International Passenger Survey

The International Passenger Survey (IPS) is a sample survey of people
arriving at and departing from UK main airports and sea routes and the
Channel Tunnel.

Description

It collects information from about 250 thousand passengers each year (about 1 in 500 of the total number entering or leaving at the UK ports). The survey, conducted by the ONS (Office of National Statistics), covers these three main areas: expenditure, tourism and migration. Although the IPS was not designed primarily to derive information on international migrants, the survey asks respondents about their migration intentions and yields information consistent with the UN definition of international migration: to stay or leave the UK for more than 12 months.
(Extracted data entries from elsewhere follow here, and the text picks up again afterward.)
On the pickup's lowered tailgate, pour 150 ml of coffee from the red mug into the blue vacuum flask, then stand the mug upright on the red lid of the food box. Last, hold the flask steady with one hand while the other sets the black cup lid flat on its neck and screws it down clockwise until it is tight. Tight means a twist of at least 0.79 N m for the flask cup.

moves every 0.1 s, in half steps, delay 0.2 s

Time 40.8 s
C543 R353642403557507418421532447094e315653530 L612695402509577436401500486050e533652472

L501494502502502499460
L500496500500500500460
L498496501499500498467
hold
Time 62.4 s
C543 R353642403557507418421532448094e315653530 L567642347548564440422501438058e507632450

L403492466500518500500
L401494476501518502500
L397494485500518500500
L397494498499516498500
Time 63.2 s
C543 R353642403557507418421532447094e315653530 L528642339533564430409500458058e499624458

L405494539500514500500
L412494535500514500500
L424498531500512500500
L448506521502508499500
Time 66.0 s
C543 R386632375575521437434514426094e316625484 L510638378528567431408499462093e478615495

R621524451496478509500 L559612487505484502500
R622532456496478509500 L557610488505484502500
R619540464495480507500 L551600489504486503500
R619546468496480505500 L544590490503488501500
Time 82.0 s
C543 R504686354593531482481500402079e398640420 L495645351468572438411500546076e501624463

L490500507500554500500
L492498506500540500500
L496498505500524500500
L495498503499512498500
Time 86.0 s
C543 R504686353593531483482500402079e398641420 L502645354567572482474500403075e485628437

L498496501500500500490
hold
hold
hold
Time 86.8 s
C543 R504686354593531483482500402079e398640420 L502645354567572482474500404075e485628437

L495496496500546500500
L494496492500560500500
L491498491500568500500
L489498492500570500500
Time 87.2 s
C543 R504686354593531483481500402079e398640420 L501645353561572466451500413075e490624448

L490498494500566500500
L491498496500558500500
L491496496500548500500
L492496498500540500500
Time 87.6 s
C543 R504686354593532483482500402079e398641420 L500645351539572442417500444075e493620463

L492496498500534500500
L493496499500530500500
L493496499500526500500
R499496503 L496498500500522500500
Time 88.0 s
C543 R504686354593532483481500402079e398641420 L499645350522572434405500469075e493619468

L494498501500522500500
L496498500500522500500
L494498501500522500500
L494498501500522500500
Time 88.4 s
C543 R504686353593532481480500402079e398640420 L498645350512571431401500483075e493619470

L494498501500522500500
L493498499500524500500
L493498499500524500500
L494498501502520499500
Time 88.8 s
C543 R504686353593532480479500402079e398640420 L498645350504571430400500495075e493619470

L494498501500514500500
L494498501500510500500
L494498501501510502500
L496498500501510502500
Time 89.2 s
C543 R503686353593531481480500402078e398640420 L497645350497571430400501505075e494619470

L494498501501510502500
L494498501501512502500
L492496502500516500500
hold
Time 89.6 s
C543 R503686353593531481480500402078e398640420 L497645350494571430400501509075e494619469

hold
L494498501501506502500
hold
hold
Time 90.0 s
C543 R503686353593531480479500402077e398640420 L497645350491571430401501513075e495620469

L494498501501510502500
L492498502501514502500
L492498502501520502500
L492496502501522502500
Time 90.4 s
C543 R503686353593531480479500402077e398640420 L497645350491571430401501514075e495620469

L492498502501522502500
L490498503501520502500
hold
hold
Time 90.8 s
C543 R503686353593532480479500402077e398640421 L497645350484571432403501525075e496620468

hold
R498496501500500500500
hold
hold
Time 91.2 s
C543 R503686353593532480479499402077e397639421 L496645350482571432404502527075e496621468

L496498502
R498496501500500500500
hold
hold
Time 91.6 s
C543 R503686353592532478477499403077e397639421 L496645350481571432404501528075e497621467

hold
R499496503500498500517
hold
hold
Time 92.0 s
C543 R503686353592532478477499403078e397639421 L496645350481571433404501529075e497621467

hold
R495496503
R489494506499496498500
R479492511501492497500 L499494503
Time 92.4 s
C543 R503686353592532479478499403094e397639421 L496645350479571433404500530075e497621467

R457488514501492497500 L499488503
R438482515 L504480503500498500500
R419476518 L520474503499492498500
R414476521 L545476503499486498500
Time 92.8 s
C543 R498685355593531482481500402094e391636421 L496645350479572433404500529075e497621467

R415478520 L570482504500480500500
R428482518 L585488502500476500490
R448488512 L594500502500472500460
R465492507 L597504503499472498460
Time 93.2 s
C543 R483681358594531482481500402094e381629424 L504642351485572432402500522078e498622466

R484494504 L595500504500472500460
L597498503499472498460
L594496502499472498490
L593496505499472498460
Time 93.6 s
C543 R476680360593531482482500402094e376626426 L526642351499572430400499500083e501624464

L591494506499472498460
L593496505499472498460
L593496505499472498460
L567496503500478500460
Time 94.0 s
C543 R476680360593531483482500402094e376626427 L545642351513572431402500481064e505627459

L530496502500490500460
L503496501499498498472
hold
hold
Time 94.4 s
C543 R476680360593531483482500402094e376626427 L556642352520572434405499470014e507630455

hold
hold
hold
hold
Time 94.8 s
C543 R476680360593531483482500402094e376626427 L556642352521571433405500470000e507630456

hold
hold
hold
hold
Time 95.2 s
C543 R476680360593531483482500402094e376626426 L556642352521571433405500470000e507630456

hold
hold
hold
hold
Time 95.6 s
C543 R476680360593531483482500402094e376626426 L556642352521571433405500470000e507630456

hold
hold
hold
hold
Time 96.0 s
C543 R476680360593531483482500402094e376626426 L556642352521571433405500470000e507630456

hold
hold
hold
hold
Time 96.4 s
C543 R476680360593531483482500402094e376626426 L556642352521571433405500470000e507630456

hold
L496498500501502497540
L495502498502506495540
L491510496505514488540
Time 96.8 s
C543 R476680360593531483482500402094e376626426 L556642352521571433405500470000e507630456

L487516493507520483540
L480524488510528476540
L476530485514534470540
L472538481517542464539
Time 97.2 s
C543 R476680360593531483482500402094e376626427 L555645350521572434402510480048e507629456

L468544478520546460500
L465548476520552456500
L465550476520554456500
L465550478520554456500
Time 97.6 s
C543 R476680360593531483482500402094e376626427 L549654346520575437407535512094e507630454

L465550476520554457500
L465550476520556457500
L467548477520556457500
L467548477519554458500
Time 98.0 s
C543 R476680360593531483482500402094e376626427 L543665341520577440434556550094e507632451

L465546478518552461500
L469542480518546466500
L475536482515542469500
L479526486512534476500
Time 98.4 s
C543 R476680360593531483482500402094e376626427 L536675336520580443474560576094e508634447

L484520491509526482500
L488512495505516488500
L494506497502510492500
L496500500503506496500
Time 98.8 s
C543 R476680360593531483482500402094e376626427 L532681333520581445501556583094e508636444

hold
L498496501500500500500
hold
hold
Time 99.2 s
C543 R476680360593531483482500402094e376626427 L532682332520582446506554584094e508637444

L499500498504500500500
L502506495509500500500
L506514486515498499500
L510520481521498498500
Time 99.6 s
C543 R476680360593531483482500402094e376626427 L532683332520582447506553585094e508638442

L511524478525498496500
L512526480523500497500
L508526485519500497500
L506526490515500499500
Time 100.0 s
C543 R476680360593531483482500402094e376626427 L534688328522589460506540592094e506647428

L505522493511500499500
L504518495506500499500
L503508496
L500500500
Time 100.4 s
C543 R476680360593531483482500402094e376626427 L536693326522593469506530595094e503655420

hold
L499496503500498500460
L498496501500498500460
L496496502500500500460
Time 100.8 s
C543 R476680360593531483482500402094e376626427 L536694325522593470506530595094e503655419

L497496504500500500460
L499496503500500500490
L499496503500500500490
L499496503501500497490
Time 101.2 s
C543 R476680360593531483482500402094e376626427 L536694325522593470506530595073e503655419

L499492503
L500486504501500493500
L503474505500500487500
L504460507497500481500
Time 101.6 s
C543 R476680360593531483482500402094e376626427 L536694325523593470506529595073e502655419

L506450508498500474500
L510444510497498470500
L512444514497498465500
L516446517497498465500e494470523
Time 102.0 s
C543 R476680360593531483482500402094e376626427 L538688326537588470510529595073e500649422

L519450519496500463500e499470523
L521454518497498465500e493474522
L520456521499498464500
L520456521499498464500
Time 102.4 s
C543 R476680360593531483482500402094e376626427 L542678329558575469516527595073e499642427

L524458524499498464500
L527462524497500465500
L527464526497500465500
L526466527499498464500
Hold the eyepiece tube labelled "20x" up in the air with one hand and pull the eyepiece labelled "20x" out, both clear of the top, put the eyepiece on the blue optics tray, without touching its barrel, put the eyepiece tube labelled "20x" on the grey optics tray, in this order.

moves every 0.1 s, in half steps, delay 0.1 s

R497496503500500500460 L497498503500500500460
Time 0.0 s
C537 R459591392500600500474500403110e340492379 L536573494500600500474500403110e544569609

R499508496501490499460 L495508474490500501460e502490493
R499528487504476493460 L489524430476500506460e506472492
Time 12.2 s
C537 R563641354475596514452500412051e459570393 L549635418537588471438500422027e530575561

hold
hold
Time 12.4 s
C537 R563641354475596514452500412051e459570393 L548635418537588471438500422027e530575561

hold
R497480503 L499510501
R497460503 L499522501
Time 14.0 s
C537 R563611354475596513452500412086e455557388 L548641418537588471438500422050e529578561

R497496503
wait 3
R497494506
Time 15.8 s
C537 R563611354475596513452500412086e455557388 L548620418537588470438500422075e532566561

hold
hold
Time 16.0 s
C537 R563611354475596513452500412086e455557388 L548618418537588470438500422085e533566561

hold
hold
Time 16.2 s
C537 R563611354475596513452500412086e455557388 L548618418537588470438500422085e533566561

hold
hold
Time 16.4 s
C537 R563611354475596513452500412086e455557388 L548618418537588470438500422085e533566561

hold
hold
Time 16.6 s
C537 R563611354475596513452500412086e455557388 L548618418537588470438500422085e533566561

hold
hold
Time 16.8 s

Data collection on people leaving the UK is one of the key advantages of the IPS – it is the only data source measuring emigration. Another strength of the IPS is the relatively rich information on the type of migration and characteristics of the migrants. Interviewees are asked about the main reason given for movement in or out of the country (definite job, looking for work, accompany / join, study, working holiday, other). Data can be broken down by nationality, sex and age group. The IPS, with a few added adjustments by the ONS, is the basis of LTIM (Long-Term International Migration) data, the official government statistics on immigration, emigration, and net migration.

Limitations

  1. The coverage of the IPS is not comprehensive. The IPS excludes migration over the land border between the UK (Northern Ireland) and Ireland due to the existence of the Common Travel Area (CTA) between the two countries. It also excludes most asylum seekers and their dependants.
  2. Migration estimates are based on respondents’ initial intentions, which may not accord with what they do in practice, e.g. in terms of duration of stay.
  3. As the number of migrants in the sample is relatively small, estimates for subsets of the sample are subject to substantial uncertainty. For example, sampling errors are too large to measure with a reasonable degree of accuracy the number of migrants to a single region of the UK, or from a single country of origin (aside from the 4-5 largest national groups) or from a single age group.